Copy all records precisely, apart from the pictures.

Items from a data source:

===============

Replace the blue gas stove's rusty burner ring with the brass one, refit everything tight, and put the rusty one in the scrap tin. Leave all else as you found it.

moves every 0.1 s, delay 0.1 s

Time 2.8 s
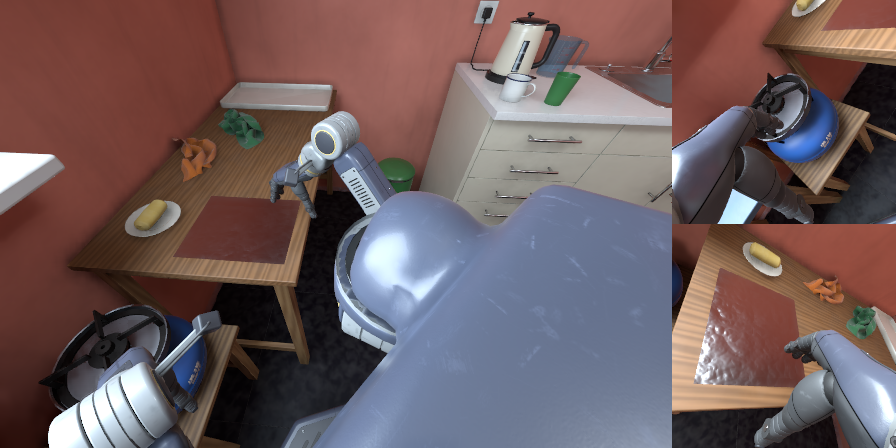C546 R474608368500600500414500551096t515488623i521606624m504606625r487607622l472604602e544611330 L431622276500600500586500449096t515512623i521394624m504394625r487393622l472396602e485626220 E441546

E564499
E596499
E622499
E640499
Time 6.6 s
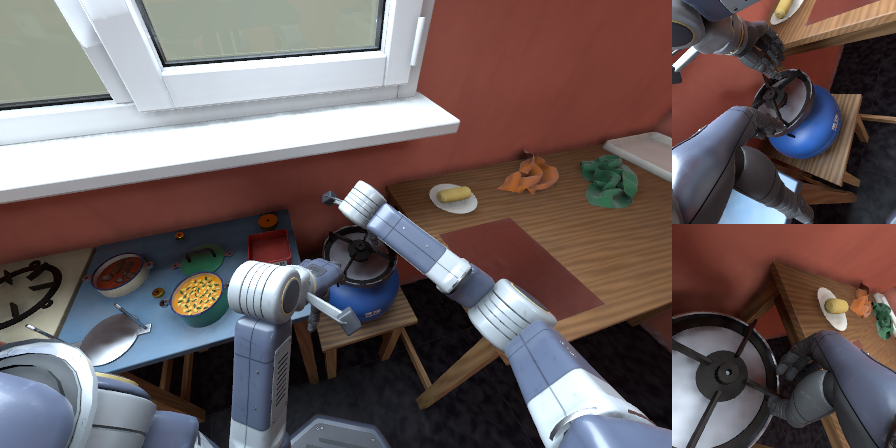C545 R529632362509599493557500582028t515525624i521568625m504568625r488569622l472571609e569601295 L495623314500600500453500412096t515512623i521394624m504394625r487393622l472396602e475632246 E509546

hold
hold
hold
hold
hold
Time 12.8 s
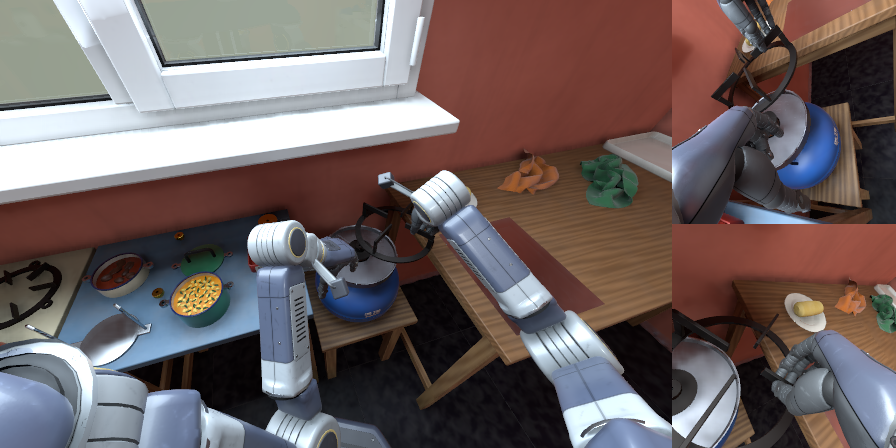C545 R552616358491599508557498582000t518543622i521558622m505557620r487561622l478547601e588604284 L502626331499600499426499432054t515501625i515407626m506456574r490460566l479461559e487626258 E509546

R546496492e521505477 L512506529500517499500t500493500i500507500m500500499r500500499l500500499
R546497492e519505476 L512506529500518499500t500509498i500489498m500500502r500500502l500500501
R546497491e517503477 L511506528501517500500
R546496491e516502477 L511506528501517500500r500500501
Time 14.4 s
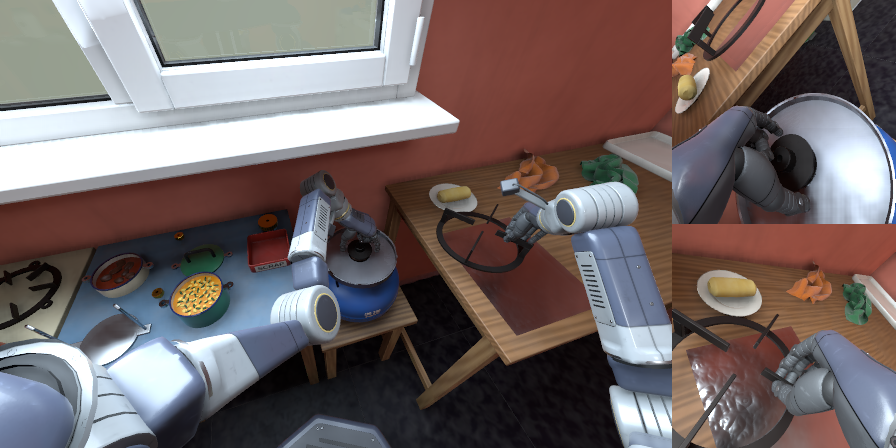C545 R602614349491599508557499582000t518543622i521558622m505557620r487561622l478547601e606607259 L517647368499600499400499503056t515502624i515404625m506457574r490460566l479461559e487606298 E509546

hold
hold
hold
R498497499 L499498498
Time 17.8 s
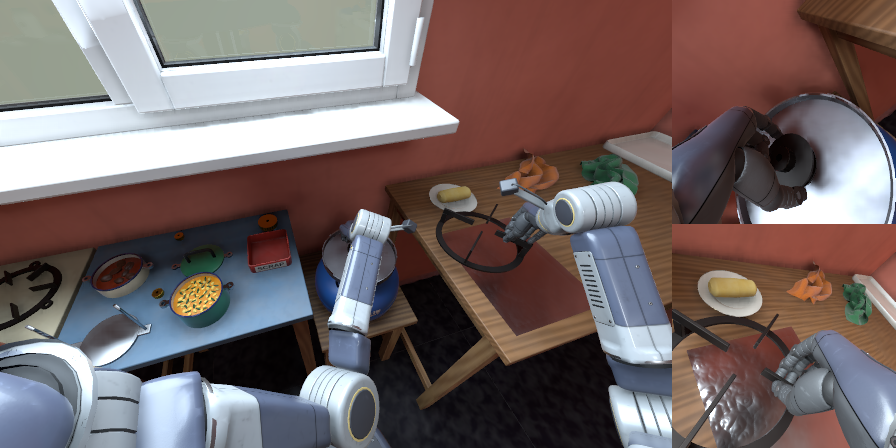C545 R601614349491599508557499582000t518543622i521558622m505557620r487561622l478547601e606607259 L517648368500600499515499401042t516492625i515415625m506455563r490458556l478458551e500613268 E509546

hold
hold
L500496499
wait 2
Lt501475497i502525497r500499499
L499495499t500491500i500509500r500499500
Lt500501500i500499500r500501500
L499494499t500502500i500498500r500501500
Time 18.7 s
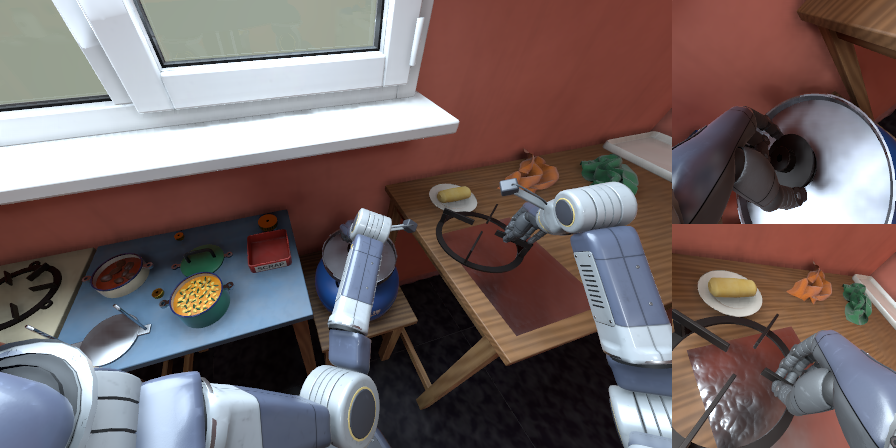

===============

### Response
Replace the blue gas stove's rusty burner ring with the brass one, refit everything tight, and put the rusty one in the scrap tin. Leave all else as you found it.

moves every 0.1 s, delay 0.1 s

Time 2.8 s
C546 R474608368500600500414500551096t515488623i521606624m504606625r487607622l472604602e544611330 L431622276500600500586500449096t515512623i521394624m504394625r487393622l472396602e485626220 E441546

E564499
E596499
E622499
E640499
Time 6.6 s
C545 R529632362509599493557500582028t515525624i521568625m504568625r488569622l472571609e569601295 L495623314500600500453500412096t515512623i521394624m504394625r487393622l472396602e475632246 E509546

hold
hold
hold
hold
hold
Time 12.8 s
C545 R552616358491599508557498582000t518543622i521558622m505557620r487561622l478547601e588604284 L502626331499600499426499432054t515501625i515407626m506456574r490460566l479461559e487626258 E509546

R546496492e521505477 L512506529500517499500t500493500i500507500m500500499r500500499l500500499
R546497492e519505476 L512506529500518499500t500509498i500489498m500500502r500500502l500500501
R546497491e517503477 L511506528501517500500
R546496491e516502477 L511506528501517500500r500500501
Time 14.4 s
C545 R602614349491599508557499582000t518543622i521558622m505557620r487561622l478547601e606607259 L517647368499600499400499503056t515502624i515404625m506457574r490460566l479461559e487606298 E509546

hold
hold
hold
R498497499 L499498498
Time 17.8 s
C545 R601614349491599508557499582000t518543622i521558622m505557620r487561622l478547601e606607259 L517648368500600499515499401042t516492625i515415625m506455563r490458556l478458551e500613268 E509546

hold
hold
L500496499
wait 2
Lt501475497i502525497r500499499
L499495499t500491500i500509500r500499500
Lt500501500i500499500r500501500
L499494499t500502500i500498500r500501500
Time 18.7 s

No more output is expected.